Ingest A (confidence 0.9), materialize. Ingest B (same S/P, confidence 0.5), materialize again.

Assert:

  • MV winner stays A (B has lower confidence)
  • No new changelog entry after second materialization

7.4 test_mv_since_query_returns_changelog

Ingest A at T=1000, materialize at T=1001. Ingest B at T=2000, materialize at T=2001.

Query with since: 1500:

  • Returns changelog entries only from after T=1500
  • Should include the B materialization but not the A materialization

7.5 test_mv_max_stale_fast_path

Ingest A, materialize. Query immediately with max_stale: 60.

Assert: fast path is used (MV is fresh).

7.6 test_mv_max_stale_slow_path

Ingest A, materialize. Wait (or mock time) so MV is 120 seconds old. Query with max_stale: 60.

Assert: slow path is used (MV is stale, falls through to index lookup).


Findings to Watch For

Known Risk: Two Conflict Score Implementations

compute_conflict_score in traits.rs (line 89) uses confidence variance. It measures how much confidence values disagree, not how much object values disagree. Three sources saying "yes" at 0.9 and two sources saying "no" at 0.9 produces a conflict score of 0.0 because all confidences are identical.

calculate_conflict_score in skeptic/analysis.rs (line 36) uses Shannon entropy over object value groups. It correctly detects that "yes" vs "no" is a real conflict regardless of confidence values.

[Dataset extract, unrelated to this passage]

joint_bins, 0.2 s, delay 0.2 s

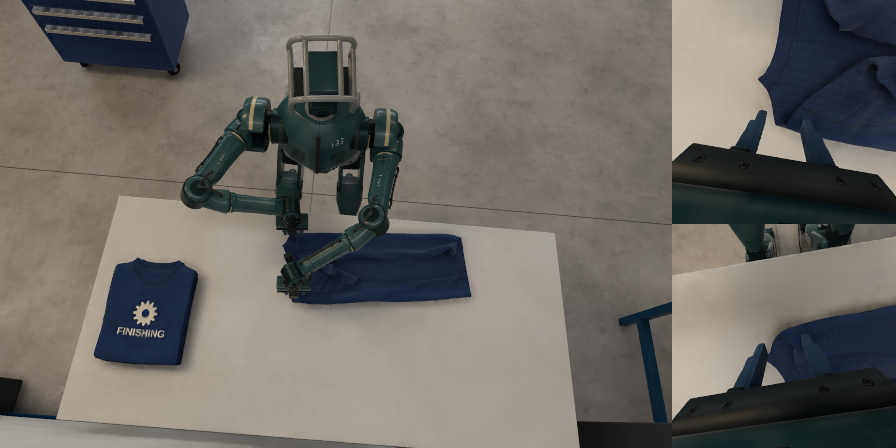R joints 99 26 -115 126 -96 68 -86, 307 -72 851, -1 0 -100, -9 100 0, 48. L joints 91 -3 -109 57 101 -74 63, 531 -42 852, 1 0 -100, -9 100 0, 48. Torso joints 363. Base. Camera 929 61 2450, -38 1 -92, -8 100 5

Aphoria must use the Skeptic lens for conflict detection, not the standard lens conflict score. Battery 4.6 validates this distinction explicitly. If Aphoria were to use compute_conflict_score from standard lenses, it would miss conflicts where sources disagree on values but agree on confidence levels.

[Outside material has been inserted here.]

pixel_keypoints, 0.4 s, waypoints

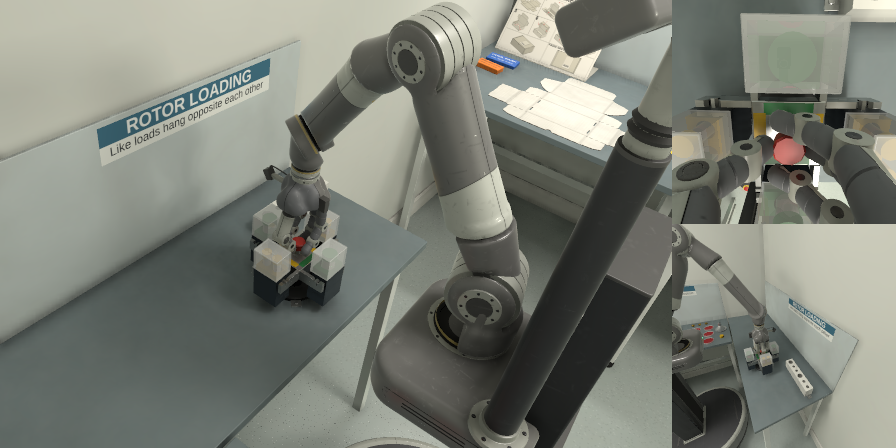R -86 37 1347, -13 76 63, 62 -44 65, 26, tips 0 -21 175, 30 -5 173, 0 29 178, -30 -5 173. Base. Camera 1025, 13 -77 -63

Known Risk: Decay + Time-Travel Interaction

When both source_class_decay and as_of are set, the age calculation must use as_of as the reference time, not now. Battery 3.8 validates this. If the implementation uses now for age but filters by as_of for inclusion, the decay amounts will be wrong for historical queries.

ConceptPath Readiness

Battery 5 validates the storage layer works with ConceptPath-shaped keys before any type changes. If these tests pass, the scan_prefix foundation is solid and ConceptPath implementation can proceed with confidence.